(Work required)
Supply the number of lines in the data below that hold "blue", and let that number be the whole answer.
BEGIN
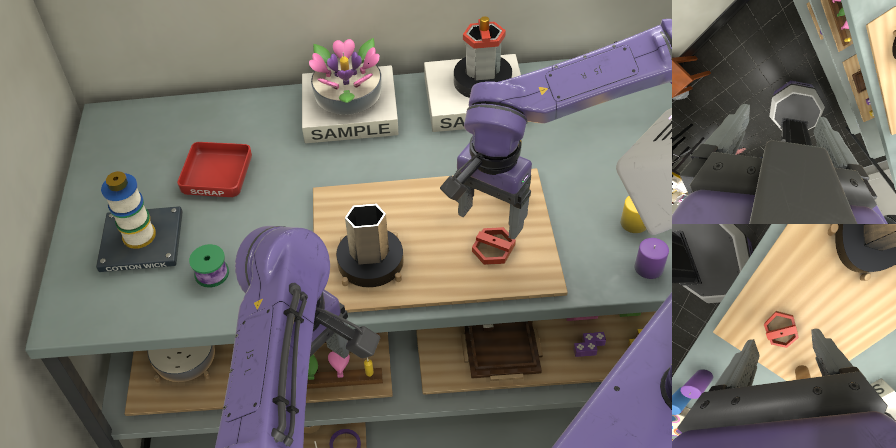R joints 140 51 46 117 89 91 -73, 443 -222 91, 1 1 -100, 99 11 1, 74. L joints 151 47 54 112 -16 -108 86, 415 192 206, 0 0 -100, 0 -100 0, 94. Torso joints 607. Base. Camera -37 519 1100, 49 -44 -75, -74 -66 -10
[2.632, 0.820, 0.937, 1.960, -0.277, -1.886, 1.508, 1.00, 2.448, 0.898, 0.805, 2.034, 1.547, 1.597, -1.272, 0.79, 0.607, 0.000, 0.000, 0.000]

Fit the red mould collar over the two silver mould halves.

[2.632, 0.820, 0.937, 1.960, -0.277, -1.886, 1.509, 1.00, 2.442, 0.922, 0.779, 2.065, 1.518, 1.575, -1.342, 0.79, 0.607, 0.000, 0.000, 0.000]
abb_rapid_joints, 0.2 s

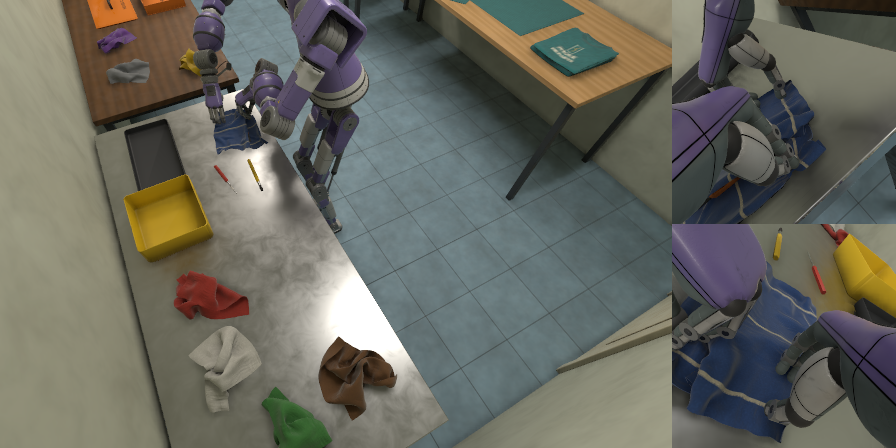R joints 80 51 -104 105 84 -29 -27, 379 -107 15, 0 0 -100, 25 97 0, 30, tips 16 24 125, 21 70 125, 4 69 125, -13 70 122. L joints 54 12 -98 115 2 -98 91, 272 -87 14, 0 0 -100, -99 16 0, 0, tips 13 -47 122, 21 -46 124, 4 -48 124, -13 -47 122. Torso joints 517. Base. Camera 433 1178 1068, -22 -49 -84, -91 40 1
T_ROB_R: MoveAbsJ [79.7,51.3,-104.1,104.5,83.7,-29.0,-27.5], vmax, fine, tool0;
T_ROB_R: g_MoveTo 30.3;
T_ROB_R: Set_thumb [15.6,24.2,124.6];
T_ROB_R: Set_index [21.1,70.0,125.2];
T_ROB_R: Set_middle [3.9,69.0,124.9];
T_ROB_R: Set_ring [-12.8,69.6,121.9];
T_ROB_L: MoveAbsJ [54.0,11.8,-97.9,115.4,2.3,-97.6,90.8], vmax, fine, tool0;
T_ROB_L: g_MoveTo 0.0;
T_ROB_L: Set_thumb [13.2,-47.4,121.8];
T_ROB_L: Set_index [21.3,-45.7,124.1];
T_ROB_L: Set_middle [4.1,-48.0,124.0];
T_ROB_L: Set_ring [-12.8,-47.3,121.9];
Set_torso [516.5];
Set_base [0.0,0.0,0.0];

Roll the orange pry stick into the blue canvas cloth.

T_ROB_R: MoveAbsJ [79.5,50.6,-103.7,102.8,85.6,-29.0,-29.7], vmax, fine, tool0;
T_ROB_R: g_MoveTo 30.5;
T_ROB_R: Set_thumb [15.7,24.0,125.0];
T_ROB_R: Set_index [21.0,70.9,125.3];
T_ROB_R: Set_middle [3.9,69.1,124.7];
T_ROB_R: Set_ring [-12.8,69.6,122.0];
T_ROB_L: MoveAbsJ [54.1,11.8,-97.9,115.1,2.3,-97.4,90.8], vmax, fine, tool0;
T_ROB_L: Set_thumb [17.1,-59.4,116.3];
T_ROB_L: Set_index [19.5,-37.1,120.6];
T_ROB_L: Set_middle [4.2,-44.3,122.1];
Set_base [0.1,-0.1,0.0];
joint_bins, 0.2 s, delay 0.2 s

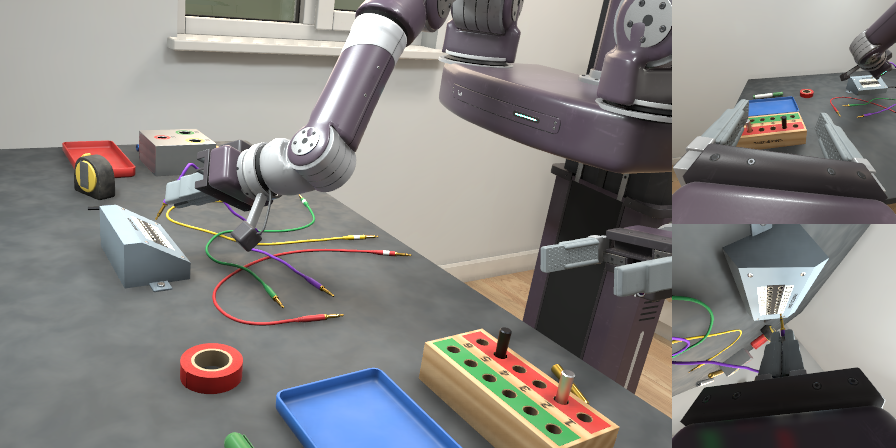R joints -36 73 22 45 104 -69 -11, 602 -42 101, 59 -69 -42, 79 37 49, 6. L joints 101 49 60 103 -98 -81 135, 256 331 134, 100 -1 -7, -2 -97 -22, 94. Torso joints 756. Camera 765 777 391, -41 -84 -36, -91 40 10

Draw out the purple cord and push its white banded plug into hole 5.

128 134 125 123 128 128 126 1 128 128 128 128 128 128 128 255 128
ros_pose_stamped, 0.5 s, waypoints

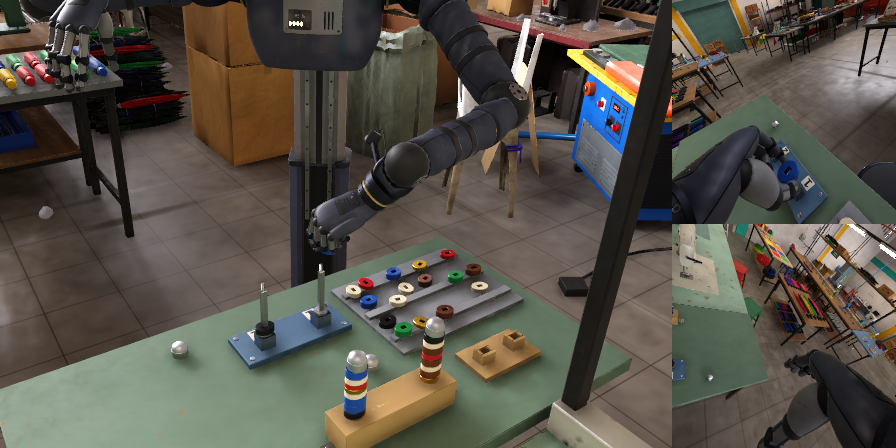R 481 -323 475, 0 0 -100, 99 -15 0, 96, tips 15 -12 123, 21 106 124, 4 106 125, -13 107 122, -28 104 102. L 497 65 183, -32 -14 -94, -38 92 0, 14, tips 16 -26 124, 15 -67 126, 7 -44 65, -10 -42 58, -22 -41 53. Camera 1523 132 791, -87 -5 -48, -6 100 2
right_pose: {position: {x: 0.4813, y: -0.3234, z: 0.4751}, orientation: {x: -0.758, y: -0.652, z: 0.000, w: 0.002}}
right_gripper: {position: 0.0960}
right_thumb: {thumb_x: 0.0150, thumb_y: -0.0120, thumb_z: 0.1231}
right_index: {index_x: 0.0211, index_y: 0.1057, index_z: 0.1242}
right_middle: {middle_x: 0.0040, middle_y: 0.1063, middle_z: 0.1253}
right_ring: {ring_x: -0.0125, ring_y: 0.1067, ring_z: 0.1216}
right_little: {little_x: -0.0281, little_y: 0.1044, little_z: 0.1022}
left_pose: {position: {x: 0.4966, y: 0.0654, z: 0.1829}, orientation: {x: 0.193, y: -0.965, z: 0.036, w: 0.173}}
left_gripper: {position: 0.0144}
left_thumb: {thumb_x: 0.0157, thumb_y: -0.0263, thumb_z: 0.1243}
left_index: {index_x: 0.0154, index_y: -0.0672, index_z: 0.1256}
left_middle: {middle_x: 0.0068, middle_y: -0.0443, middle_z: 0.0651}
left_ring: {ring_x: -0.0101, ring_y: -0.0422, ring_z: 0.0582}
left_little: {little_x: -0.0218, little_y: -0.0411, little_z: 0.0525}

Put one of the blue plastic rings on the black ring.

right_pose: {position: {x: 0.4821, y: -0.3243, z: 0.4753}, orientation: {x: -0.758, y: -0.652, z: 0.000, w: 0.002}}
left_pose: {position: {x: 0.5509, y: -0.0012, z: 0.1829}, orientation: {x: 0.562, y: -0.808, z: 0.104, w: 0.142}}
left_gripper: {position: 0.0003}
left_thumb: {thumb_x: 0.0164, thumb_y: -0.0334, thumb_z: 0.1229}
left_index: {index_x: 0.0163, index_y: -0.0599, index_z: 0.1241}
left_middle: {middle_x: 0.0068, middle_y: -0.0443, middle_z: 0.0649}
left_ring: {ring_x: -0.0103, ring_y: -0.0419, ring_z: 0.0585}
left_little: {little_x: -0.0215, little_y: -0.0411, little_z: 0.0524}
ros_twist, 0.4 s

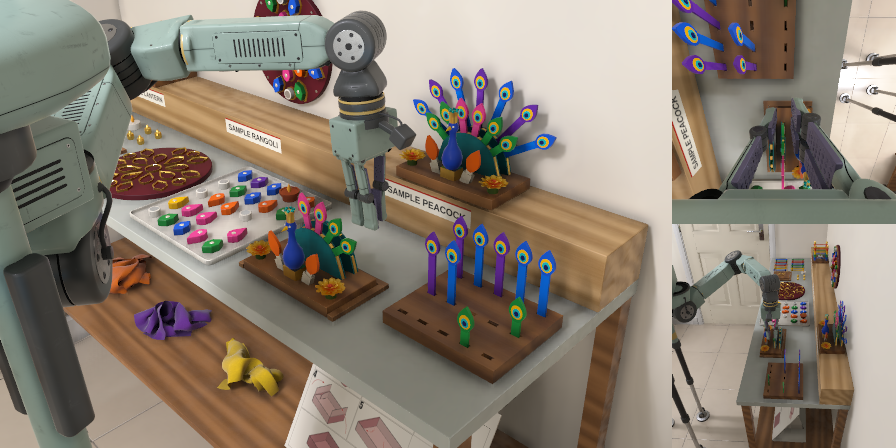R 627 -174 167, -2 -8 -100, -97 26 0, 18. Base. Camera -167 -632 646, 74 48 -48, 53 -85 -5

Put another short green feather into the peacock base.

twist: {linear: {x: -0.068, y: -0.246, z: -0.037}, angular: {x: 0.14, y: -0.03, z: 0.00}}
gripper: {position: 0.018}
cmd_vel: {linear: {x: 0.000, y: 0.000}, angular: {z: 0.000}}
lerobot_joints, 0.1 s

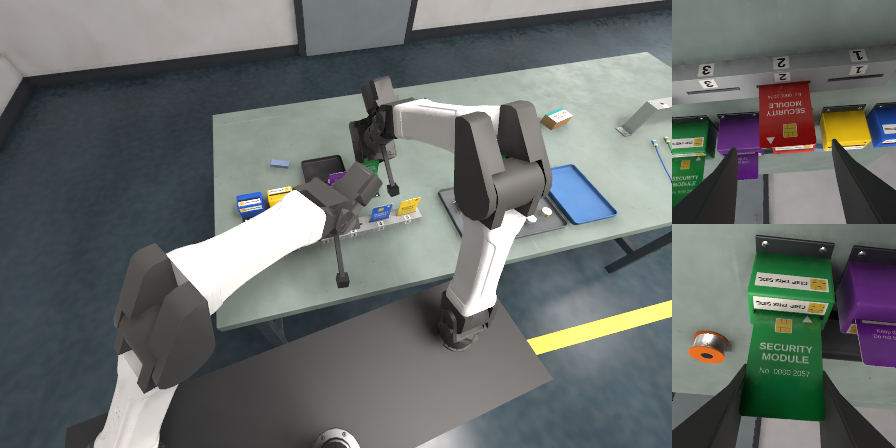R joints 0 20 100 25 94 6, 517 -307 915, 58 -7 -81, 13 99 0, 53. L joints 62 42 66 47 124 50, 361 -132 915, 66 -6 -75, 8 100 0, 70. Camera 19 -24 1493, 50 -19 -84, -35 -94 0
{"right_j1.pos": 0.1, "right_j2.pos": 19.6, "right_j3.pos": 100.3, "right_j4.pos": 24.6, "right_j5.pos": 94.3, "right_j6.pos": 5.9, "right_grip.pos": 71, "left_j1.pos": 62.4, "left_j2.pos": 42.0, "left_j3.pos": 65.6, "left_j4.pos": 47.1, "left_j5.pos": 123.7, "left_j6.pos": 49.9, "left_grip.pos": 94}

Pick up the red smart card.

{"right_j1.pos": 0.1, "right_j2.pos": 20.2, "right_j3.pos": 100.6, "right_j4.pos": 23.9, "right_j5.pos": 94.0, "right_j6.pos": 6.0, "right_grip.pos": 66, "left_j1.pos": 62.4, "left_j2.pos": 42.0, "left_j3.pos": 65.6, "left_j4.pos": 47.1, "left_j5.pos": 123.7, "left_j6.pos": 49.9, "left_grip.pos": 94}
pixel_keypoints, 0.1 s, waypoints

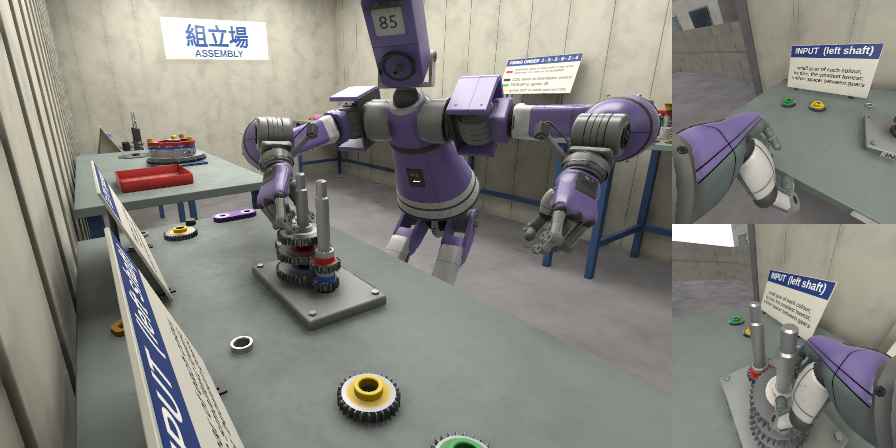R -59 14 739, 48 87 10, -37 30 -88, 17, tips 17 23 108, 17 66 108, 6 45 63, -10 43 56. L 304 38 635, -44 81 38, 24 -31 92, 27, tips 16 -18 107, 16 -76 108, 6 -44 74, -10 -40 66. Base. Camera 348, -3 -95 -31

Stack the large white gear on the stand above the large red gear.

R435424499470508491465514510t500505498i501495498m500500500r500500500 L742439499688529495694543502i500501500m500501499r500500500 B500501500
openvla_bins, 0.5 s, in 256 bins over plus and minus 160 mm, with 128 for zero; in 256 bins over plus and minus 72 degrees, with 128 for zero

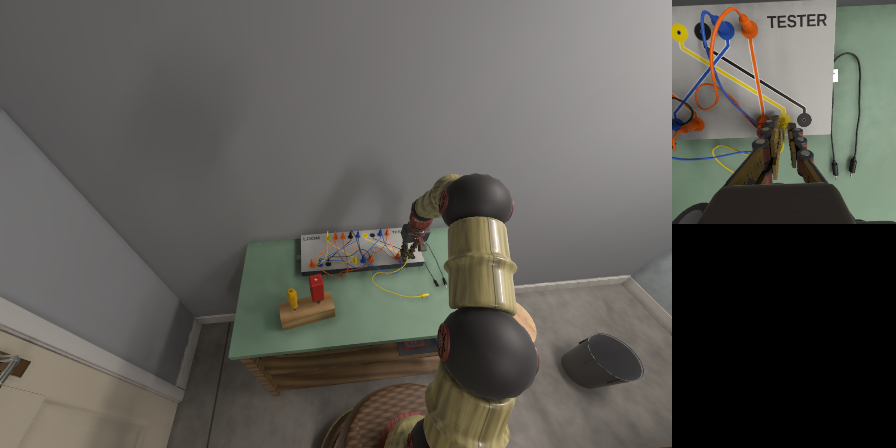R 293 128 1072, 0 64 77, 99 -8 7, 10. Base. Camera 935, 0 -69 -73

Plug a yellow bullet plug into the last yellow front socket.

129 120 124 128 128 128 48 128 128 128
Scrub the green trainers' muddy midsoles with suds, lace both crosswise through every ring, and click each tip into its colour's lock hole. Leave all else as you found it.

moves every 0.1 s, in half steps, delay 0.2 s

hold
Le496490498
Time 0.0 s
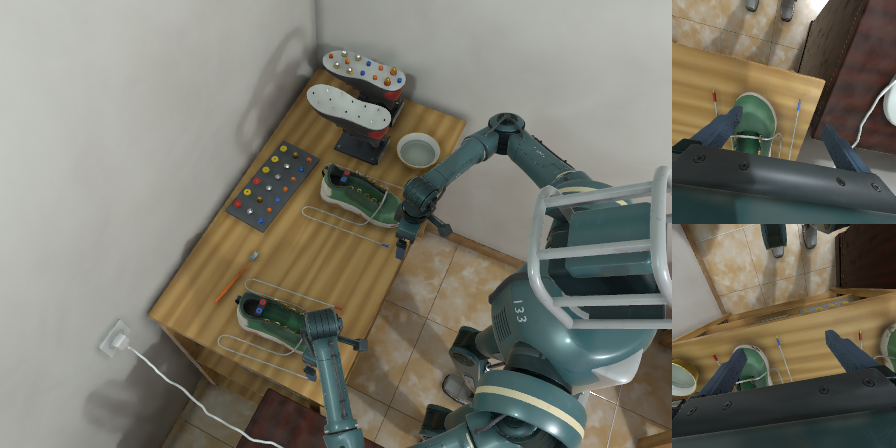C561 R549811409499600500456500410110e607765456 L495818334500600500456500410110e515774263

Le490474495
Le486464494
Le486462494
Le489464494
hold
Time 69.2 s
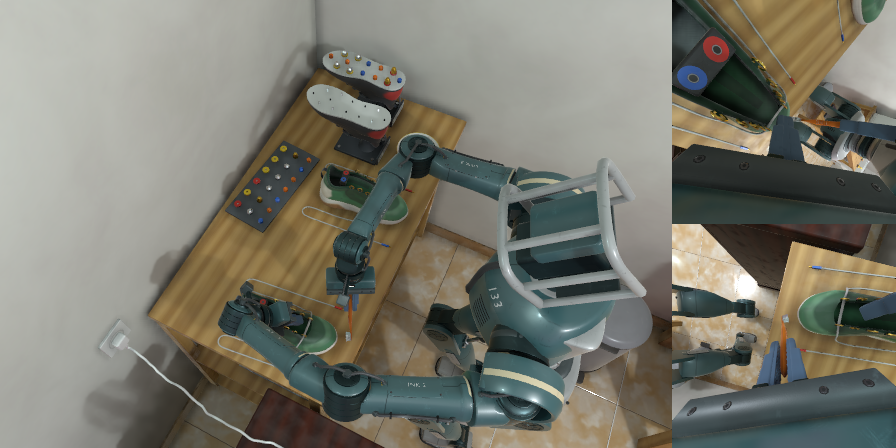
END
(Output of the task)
2